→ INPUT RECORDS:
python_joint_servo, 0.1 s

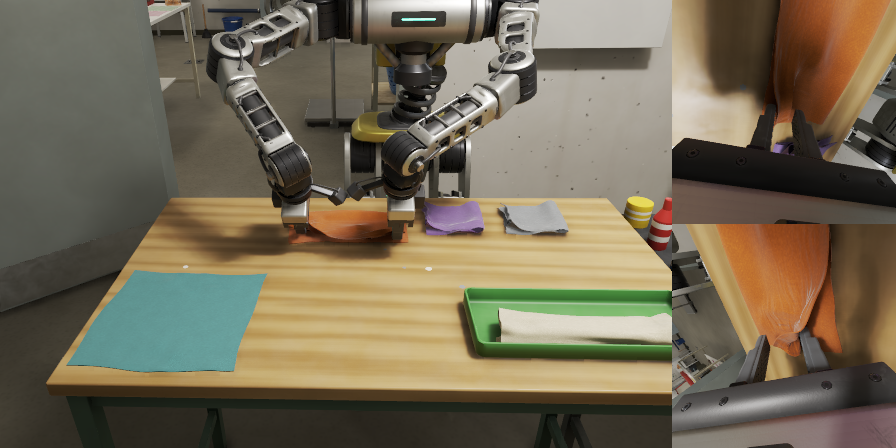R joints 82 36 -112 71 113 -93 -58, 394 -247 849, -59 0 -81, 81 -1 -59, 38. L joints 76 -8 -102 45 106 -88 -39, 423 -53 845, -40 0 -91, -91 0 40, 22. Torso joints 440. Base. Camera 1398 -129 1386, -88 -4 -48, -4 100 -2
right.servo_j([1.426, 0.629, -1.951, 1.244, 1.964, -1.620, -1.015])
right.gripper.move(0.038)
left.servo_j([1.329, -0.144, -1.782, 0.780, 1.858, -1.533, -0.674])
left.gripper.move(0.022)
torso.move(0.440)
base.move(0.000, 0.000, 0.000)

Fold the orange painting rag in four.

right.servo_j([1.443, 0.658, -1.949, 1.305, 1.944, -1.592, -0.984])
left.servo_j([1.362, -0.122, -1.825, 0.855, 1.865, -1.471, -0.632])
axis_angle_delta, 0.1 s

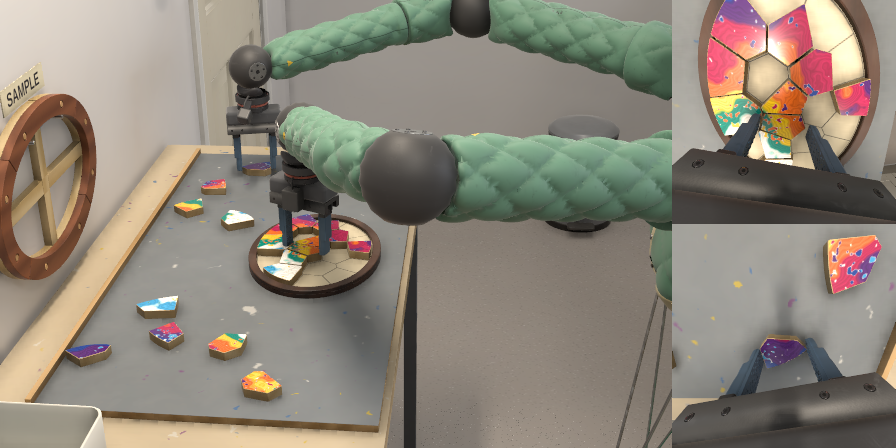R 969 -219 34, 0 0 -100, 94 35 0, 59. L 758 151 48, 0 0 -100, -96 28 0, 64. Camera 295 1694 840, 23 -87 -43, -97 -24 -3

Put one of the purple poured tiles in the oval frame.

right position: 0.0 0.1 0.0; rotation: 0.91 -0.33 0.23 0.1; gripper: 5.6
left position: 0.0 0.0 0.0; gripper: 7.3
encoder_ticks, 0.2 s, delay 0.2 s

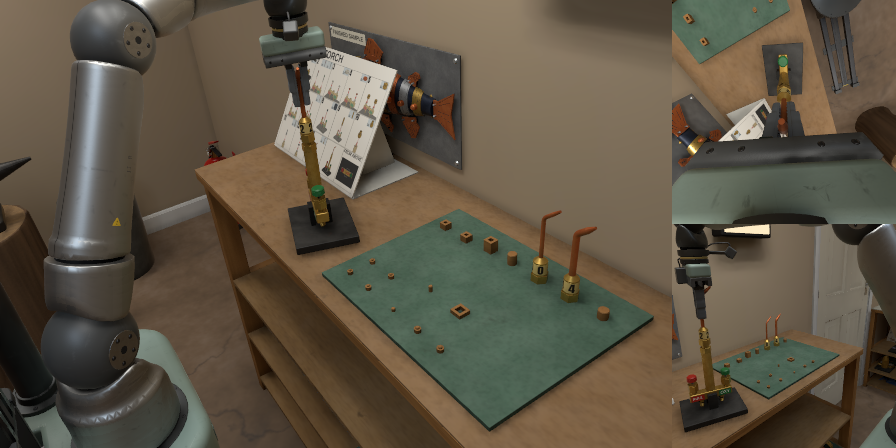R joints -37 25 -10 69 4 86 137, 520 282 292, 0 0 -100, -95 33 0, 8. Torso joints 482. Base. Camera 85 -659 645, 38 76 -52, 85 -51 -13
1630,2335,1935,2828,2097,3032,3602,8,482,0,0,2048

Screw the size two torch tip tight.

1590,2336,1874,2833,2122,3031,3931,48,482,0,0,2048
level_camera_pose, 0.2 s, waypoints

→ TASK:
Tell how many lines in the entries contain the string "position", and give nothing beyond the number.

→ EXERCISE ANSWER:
2